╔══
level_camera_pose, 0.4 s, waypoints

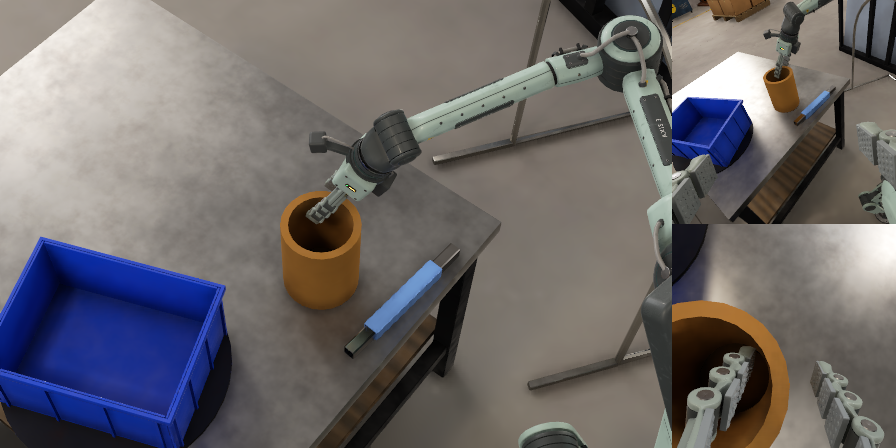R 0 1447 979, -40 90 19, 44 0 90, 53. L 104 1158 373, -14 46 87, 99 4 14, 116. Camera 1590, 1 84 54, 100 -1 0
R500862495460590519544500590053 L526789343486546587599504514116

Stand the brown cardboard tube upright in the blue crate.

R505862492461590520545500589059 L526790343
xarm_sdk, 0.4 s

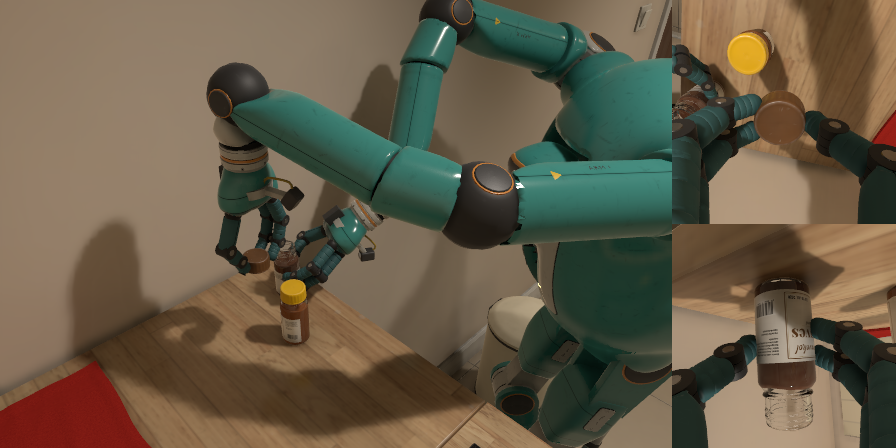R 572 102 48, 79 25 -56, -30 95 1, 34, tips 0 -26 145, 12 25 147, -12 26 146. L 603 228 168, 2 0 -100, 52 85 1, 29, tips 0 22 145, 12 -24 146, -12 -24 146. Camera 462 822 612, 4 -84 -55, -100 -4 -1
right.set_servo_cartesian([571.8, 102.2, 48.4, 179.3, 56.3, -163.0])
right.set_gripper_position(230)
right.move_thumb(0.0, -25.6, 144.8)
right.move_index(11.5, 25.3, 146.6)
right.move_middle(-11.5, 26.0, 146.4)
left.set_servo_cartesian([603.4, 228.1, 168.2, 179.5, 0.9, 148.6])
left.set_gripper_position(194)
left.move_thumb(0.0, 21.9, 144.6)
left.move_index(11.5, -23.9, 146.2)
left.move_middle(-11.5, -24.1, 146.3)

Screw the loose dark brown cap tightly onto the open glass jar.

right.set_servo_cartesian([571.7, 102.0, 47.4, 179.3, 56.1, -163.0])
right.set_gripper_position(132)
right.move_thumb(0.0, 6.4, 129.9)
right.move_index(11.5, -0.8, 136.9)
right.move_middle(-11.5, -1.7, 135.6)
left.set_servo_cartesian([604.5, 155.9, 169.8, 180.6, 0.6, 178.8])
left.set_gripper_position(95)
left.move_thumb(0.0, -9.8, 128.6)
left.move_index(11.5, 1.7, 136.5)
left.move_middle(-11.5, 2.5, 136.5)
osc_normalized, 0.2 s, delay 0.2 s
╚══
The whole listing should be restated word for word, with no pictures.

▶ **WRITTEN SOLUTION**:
level_camera_pose, 0.4 s, waypoints

R 0 1447 979, -40 90 19, 44 0 90, 53. L 104 1158 373, -14 46 87, 99 4 14, 116. Camera 1590, 1 84 54, 100 -1 0
R500862495460590519544500590053 L526789343486546587599504514116

Stand the brown cardboard tube upright in the blue crate.

R505862492461590520545500589059 L526790343
xarm_sdk, 0.4 s

R 572 102 48, 79 25 -56, -30 95 1, 34, tips 0 -26 145, 12 25 147, -12 26 146. L 603 228 168, 2 0 -100, 52 85 1, 29, tips 0 22 145, 12 -24 146, -12 -24 146. Camera 462 822 612, 4 -84 -55, -100 -4 -1
right.set_servo_cartesian([571.8, 102.2, 48.4, 179.3, 56.3, -163.0])
right.set_gripper_position(230)
right.move_thumb(0.0, -25.6, 144.8)
right.move_index(11.5, 25.3, 146.6)
right.move_middle(-11.5, 26.0, 146.4)
left.set_servo_cartesian([603.4, 228.1, 168.2, 179.5, 0.9, 148.6])
left.set_gripper_position(194)
left.move_thumb(0.0, 21.9, 144.6)
left.move_index(11.5, -23.9, 146.2)
left.move_middle(-11.5, -24.1, 146.3)

Screw the loose dark brown cap tightly onto the open glass jar.

right.set_servo_cartesian([571.7, 102.0, 47.4, 179.3, 56.1, -163.0])
right.set_gripper_position(132)
right.move_thumb(0.0, 6.4, 129.9)
right.move_index(11.5, -0.8, 136.9)
right.move_middle(-11.5, -1.7, 135.6)
left.set_servo_cartesian([604.5, 155.9, 169.8, 180.6, 0.6, 178.8])
left.set_gripper_position(95)
left.move_thumb(0.0, -9.8, 128.6)
left.move_index(11.5, 1.7, 136.5)
left.move_middle(-11.5, 2.5, 136.5)
osc_normalized, 0.2 s, delay 0.2 s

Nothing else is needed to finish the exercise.